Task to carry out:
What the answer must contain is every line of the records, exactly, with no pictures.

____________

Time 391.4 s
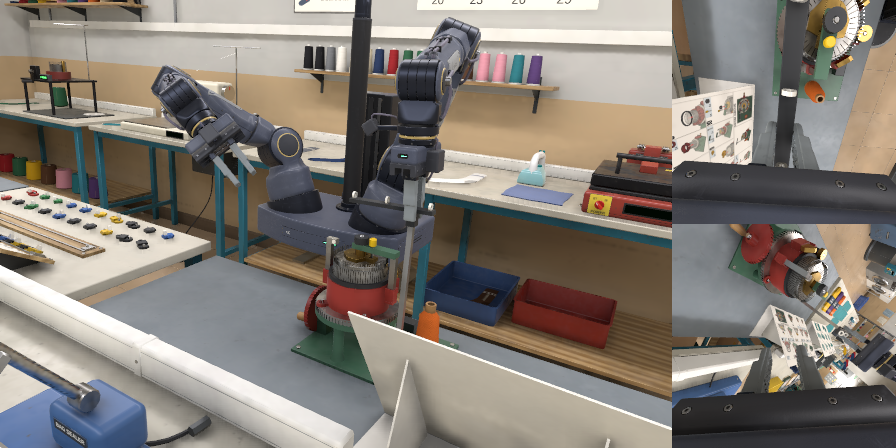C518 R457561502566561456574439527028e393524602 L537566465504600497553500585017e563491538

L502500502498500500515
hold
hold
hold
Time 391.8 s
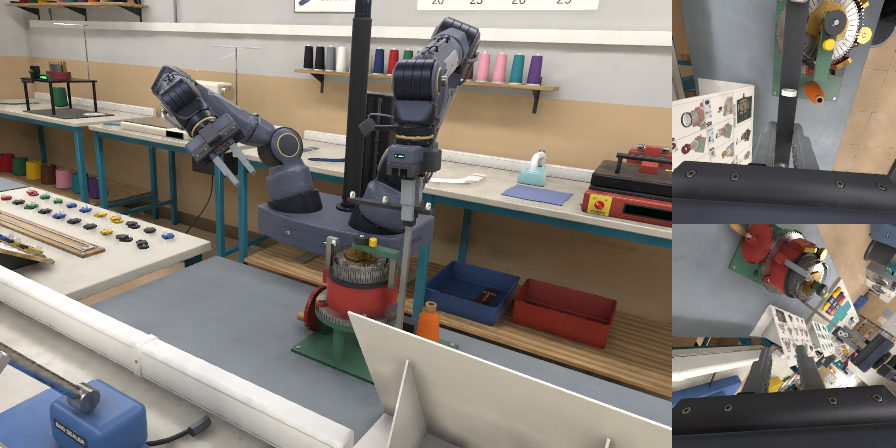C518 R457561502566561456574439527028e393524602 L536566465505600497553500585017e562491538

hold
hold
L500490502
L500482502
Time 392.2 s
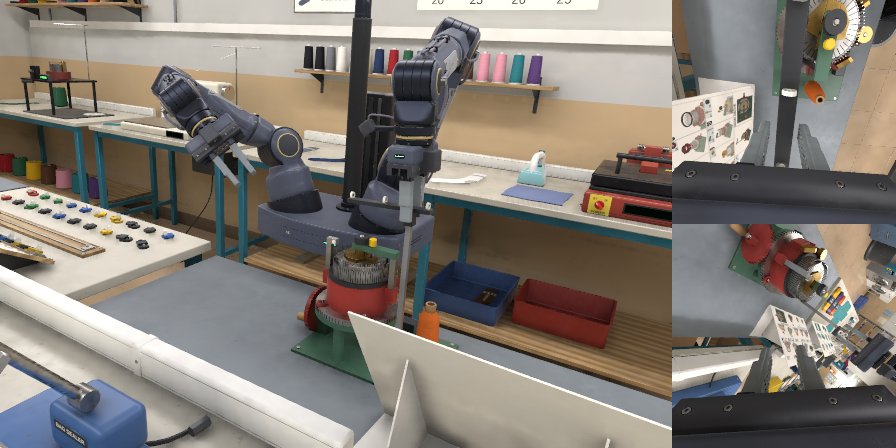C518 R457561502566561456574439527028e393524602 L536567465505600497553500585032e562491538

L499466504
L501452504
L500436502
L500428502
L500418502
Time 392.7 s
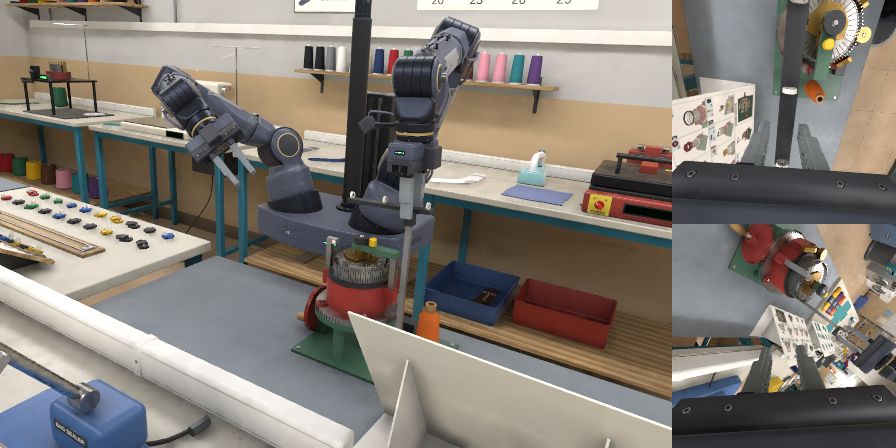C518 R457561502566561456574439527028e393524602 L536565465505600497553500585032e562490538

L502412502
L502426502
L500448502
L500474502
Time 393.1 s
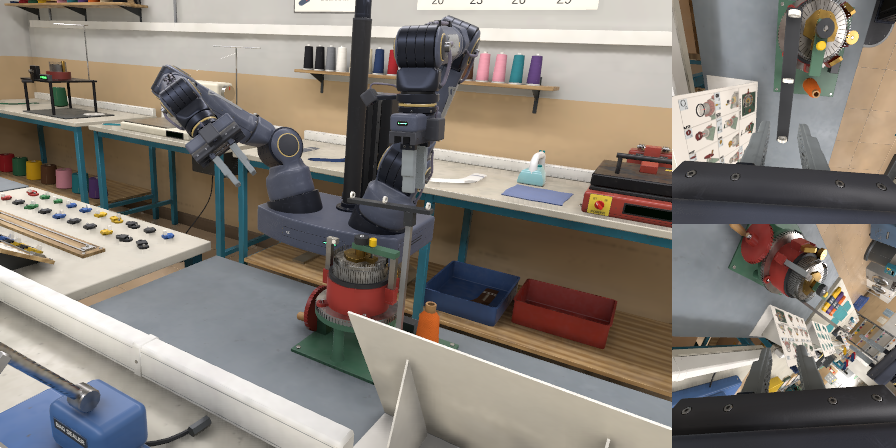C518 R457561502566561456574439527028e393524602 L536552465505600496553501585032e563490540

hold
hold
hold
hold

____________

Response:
Time 391.4 s
C518 R457561502566561456574439527028e393524602 L537566465504600497553500585017e563491538

L502500502498500500515
hold
hold
hold
Time 391.8 s
C518 R457561502566561456574439527028e393524602 L536566465505600497553500585017e562491538

hold
hold
L500490502
L500482502
Time 392.2 s
C518 R457561502566561456574439527028e393524602 L536567465505600497553500585032e562491538

L499466504
L501452504
L500436502
L500428502
L500418502
Time 392.7 s
C518 R457561502566561456574439527028e393524602 L536565465505600497553500585032e562490538

L502412502
L502426502
L500448502
L500474502
Time 393.1 s
C518 R457561502566561456574439527028e393524602 L536552465505600496553501585032e563490540

hold
hold
hold
hold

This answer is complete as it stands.